Important note: while conv_block() follows the conv-norm-activate-pool order, this follows Enformer/Borzoi’s convention of norm-activate-conv-pool.

Parameters:
  • inputs – Input tensor.

  • filters (int | None (default: None)) – Conv1D filters.

  • kernel_size (int (default: 1)) – Conv1D kernel_size.

  • pool_size (int (default: 1)) – Max pool width.

  • batch_norm (bool (default: False)) – Apply batch normalization.

  • activation (str (default: 'relu')) – Activation function.

  • activation_end (str | None (default: None)) – Activation to add at end of block, after residual and before pooling. Optional, can be None to disable.

  • dropout (float (default: 0)) – Dropout rate probability.

  • residual (bool (default: False)) – Residual connection boolean.

  • strides (int (default: 1)) – Conv1D strides.

  • dilation_rate (int (default: 1)) – Conv1D dilation rate.

  • l2_scale (float (default: 0)) – L2 regularization weight.

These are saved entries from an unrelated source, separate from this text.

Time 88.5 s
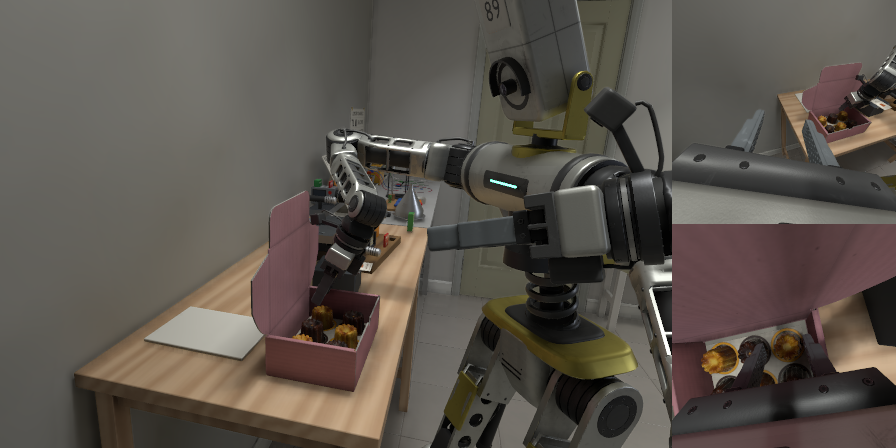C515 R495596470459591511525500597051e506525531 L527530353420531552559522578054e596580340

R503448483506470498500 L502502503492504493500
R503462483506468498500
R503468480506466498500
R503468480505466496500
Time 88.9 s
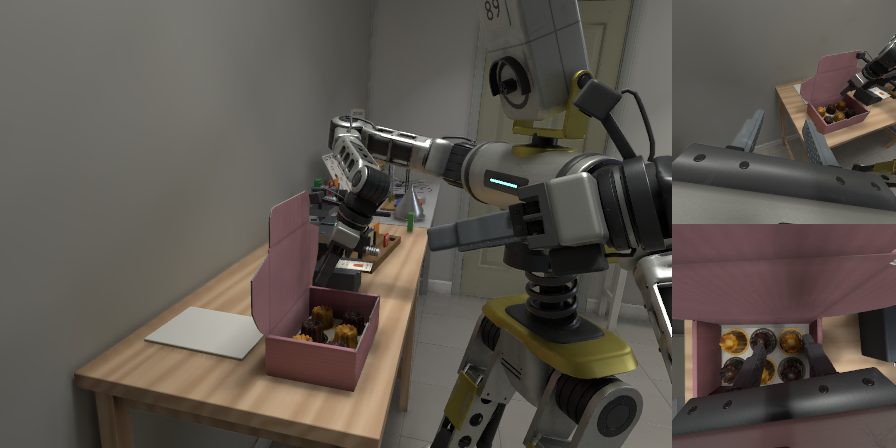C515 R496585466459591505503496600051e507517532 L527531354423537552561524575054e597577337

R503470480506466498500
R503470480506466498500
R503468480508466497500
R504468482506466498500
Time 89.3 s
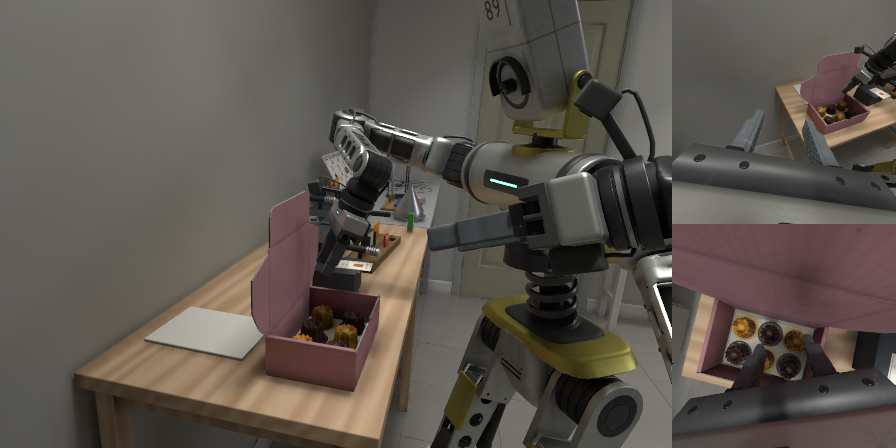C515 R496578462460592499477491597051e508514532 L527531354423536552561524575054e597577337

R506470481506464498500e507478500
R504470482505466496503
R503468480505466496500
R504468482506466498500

  • conv_type (str (default: 'standard')) – Conv1D layer type.

  • conv_bias (bool (default: True)) – Whether to use a bias in the convolution layer. Should be True for Enformer/Borzoi and (maybe) False for Borzoi?

  • pool_type (str (default: 'max')) – Pooling type. Either ‘max’ or ‘attention’.

  • bn_momentum (float (default: 0.99)) – BatchNorm momentum.

  • bn_gamma (KerasTensor | None (default: None)) – BatchNorm gamma (defaults according to residual).

  • bn_sync (str (default: True)) – Whether to synchronise the batchnorm when doing multi-GPU training.

  • bn_epsilon (float (default: 1e-05)) – Epsilon to use for the BatchNorm layer. Usual default is 1e-5, but Borzoi uses 1e-3.

  • kernel_initializer (str (default: 'he_normal')) – Convolution kernel initializer.

  • padding (str (default: 'same')) – Padding type.

  • name_prefix (str | None (default: None)) – Prefix for layer names.

Return type:

KerasTensor

Returns:

Output tensor after applying the convolution block.